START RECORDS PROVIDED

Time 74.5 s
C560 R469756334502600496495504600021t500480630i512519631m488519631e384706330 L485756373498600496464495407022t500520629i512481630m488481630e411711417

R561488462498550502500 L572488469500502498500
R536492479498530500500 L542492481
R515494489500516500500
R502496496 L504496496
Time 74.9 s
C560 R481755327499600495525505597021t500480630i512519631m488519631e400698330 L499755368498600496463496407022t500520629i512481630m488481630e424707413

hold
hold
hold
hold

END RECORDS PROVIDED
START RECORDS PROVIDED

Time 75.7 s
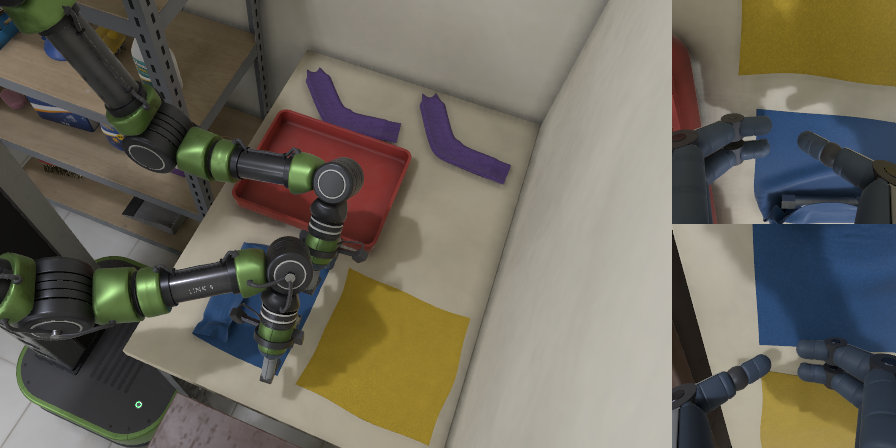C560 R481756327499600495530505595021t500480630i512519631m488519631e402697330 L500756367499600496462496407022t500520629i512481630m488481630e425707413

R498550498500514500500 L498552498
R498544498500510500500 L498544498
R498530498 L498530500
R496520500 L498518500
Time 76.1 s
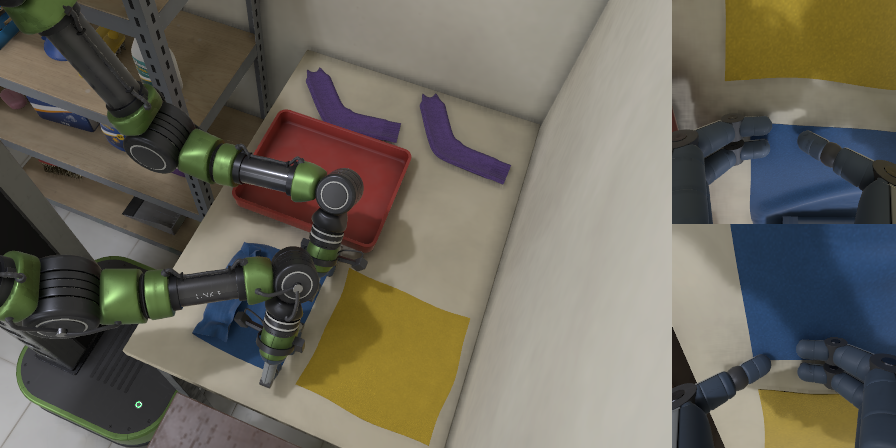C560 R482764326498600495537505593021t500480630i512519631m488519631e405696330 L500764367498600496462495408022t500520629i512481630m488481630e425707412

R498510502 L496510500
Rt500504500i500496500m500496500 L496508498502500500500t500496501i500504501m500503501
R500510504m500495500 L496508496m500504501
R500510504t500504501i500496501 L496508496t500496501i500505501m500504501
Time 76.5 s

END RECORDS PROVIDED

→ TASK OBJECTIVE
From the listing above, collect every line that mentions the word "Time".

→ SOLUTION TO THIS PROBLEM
Time 74.5 s
Time 74.9 s
Time 75.7 s
Time 76.1 s
Time 76.5 s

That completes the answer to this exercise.